Under the Privacy Act, the Commissioner has the power to make a determination after investigating a complaint, to dismiss the complaint or find that the complaint is substantiated (existing subsection 52(1)), or after conducting an investigation on the Commissioner’s own initiative (existing subsection 52(1A)).

Proposed subparagraph 52(1)(b)(iia) (inserted by item 29 of the Bill) sets out that after investigating a complaint, the Commissioner may find the complaint substantiated and make a determination that includes a declaration that the respondent must prepare and publish, or otherwise communicate, a statement about the conduct. The relevant requirements and processes are set out in proposed section 52A (inserted by item 33 of the Bill). Proposed paragraph 52(1A)(ba) (inserted by item 30 of the Bill) provides a similar power for the Commissioner’s determinations on Commissioner-initiated investigations.

Under existing subparagraph 52(1)(b)(ia) or existing paragraph 52(1A)(b), the Commissioner may make a determination that includes a declaration that a respondent must take specified steps within a specified period to ensure conduct (in relation to complaints), or an act or practice (in relation to Commissioner-initiated investigations) constituting an interference with an individual’s privacy is not repeated or continued.

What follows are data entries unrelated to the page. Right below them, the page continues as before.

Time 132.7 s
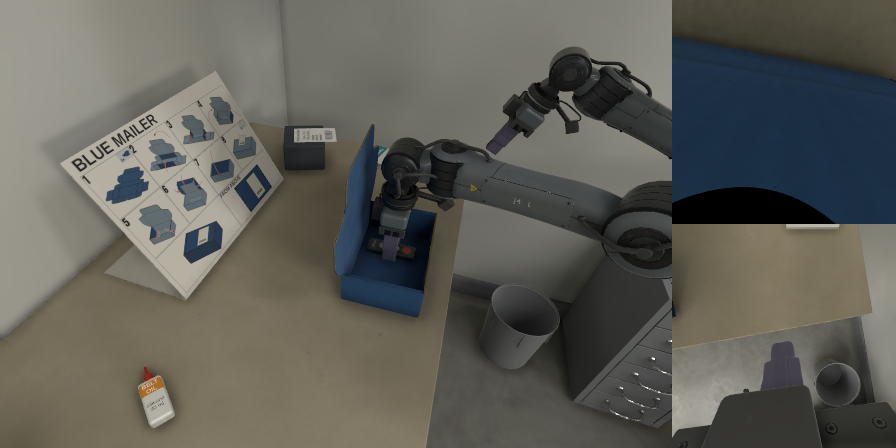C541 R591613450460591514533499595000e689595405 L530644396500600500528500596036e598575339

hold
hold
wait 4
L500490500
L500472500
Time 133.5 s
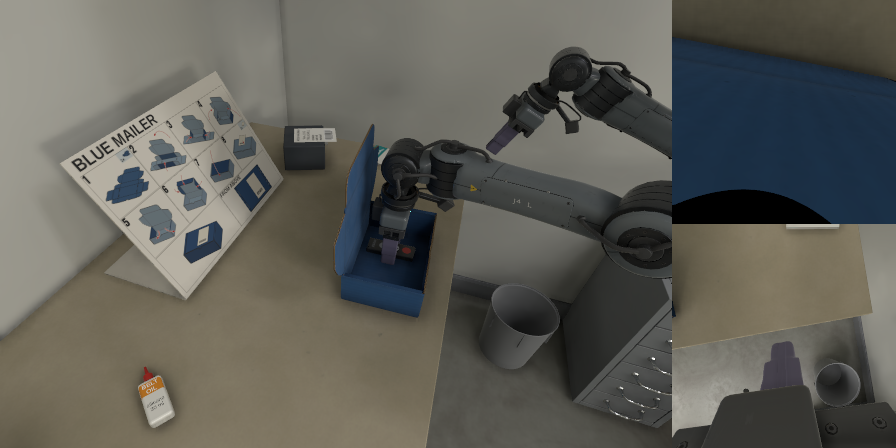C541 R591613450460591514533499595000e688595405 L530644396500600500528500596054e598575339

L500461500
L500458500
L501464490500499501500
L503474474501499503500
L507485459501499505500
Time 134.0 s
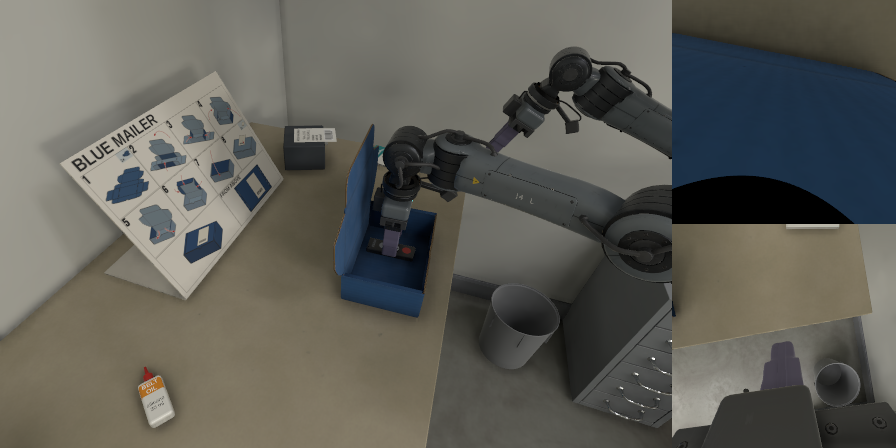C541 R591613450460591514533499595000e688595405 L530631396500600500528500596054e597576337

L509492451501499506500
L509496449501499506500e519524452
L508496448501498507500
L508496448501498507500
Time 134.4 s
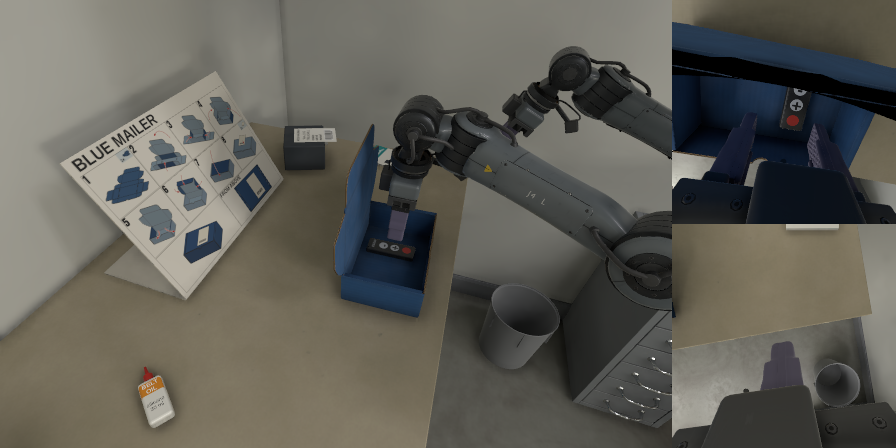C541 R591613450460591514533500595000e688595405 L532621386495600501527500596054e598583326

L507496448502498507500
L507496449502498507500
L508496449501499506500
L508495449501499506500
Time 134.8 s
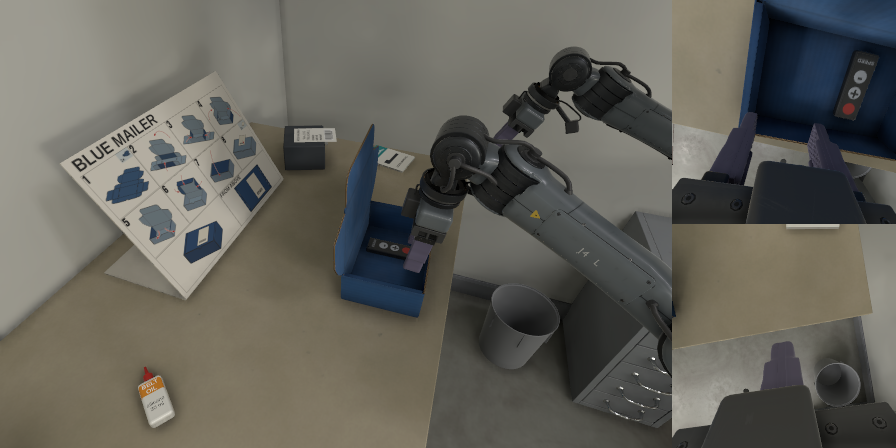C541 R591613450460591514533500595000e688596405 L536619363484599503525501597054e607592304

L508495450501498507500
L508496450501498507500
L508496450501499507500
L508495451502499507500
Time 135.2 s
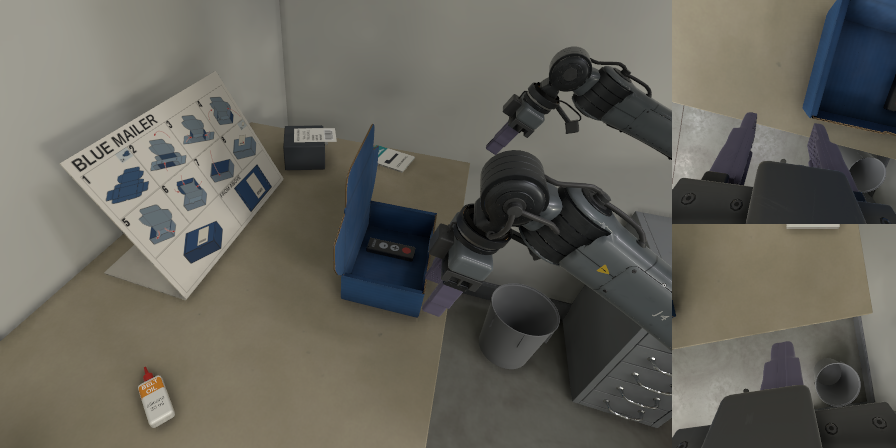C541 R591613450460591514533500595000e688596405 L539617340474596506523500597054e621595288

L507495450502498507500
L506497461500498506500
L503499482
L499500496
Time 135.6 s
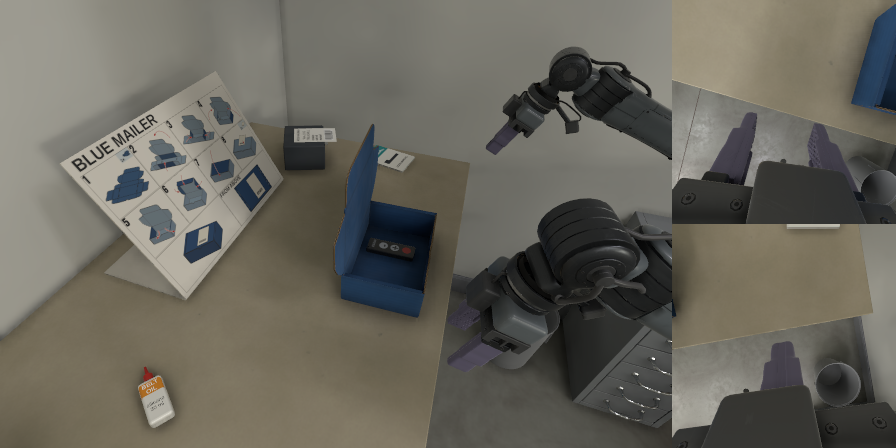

Proposed subsection 52(1AAA) (inserted by item 31 of the Bill) specifically allows the Commissioner to make a determination that includes a requirement for the respondent to engage, in consultation with the Commissioner, a suitably independent and qualified adviser to assist this process. The adviser is to review the acts or practices engaged in by the respondent that were the subject of the complaint, the steps (if any) taken by the respondent to ensure that the conduct referred to in the determination is not repeated or continued, and any other matter specified in the declaration that is relevant to those acts or practices, or that complaint (proposed paragraph 52(1AAA)(a)). It appears this amendment formalises the legal basis for a practice that the Commissioner has already used in some of her recent determinations.[64]

These proposed amendments to the Commissioner’s determinations powers adopt similar amendments in the Online Privacy Bill Exposure Draft.[65]